По пути Картер схватил ее, развернул, направил луч фонаря на свое лицо, превратившееся в гоблинскую маску.
— Собираешься кому-нибудь об этом рассказать, Сэмми?
— Н-н-нет.
Маска кивнула:
— И правильно. Потому что тебе все равно никто не поверит. Кроме, разумеется, нас, а потом нам придется снова прийти сюда и заняться тобой по-настоящему.
Френки толкнул Сэмми на диван.
— Трахни ее! — возбужденно воскликнула Джорджия, направив луч на Сэмми. — Трахни эту суку!
И все трое парней ее трахнули. Френки сделал это первым, прошептав:
— Ты должна научиться открывать рот, только когда стоишь на коленях.
За ним Картер. Когда он трудился на ней, заплакал Литл Уолтер.
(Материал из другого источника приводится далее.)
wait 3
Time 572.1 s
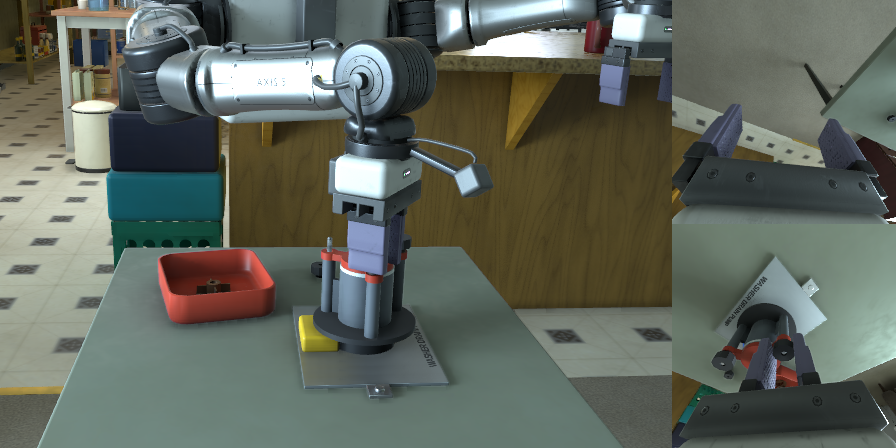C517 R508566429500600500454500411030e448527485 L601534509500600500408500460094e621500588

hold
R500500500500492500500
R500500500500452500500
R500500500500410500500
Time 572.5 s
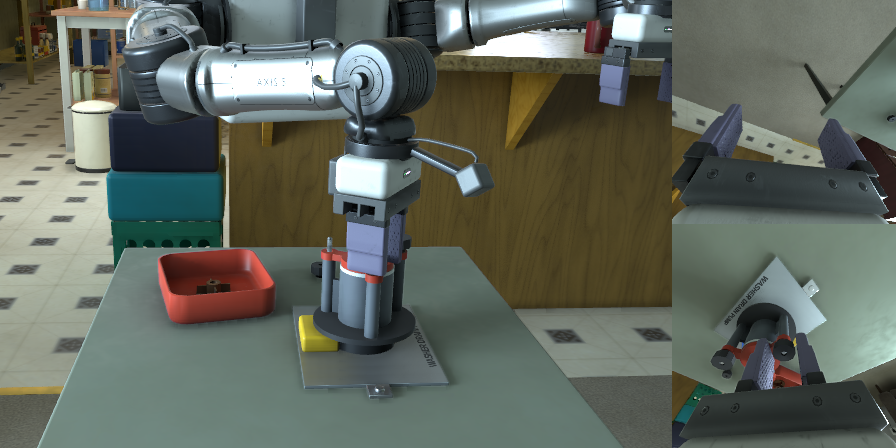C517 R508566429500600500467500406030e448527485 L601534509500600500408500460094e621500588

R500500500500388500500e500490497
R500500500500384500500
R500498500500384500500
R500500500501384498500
— Заткнись, малец, а не то мне придется зачитать тебе твои права! — И Мел Сирлс расхохотался.
Няк-няк-няк.
11
Близилась полночь.
Линда Эверетт крепко спала на своей половине кровати; день выдался изматывающий, назавтра ждал ранний подъем (инструктаж по эвакуации), и даже тревоги, связанные с Джанель, не помешали ей заснуть. Она не храпела в полном смысле этого слова, но едва слышные звуки, крп-крп-крп, доносились с ее половины кровати.
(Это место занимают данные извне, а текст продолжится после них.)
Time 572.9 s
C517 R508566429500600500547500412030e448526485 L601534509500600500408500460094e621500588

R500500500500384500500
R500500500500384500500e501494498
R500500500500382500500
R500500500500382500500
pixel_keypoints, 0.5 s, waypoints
У Расти выдался не менее изматывающий день, но спать он не мог и волновался не о Джан. Расти полагал, что с ней все будет в порядке, во всяком случае, какое-то время. Он мог справиться с ее припадками при условии, что они не усилятся. А если бы в больничной аптеке закончился заронтин, купил бы препарат в «Аптечном магазине Сандерса».
Расти думал о докторе Хаскеле. И разумеется, о Рори Динсморе. Перед мысленным взором так и стояла рваная, кровавая рана на месте глаза мальчика. Он слышал, как Рон Хаскел говорил Джинни: Я не труп. То есть не глух.
Да только доктор ошибался: он и вправду был мертв.
Расти ворочался на кровати, пытаясь отогнать эти образы, и добился того, что увидел Рори, бормочущего: Это Хэллоуин. А на его бормотание наложился голос дочери: Во всем виноват Большая Тыква. Ты должен остановить Большую Тыкву.
У его дочери случился припадок. Сыну Динсморов осколок пули выбил глаз и проник в мозг. И о чем это ему говорило?
Ни о чем мне это не говорит. Как сказал тот шотландец в сериале «Остаться в живых»? «Не принимай совпадение за судьбу»?
Может, и так. Может, именно так. Но «Остаться в живых» — далекое прошлое. И шотландец мог сказать: Не принимай судьбу за совпадение.
Расти перевернулся вновь и на этот раз увидел черный заголовок вечернего экстренного выпуска «Демократа»: «ПО БАРЬЕРУ БУДУТ СТРЕЛЯТЬ!»
Бесполезно. Да, о сне и речи быть не могло, а в такой ситуации пытаться силой затолкать себя в мир снов — самое худшее, что может сделать человек.
Внизу лежала половина буханки знаменитого клюквенно-апельсинового хлеба Линды; он видел хлеб на стойке, когда пришел. Расти решил, что съест кусок за чтением последнего номера «Американского семейного врача». И если статья о коклюше не вгонит его в сон, тогда заснуть точно не удастся.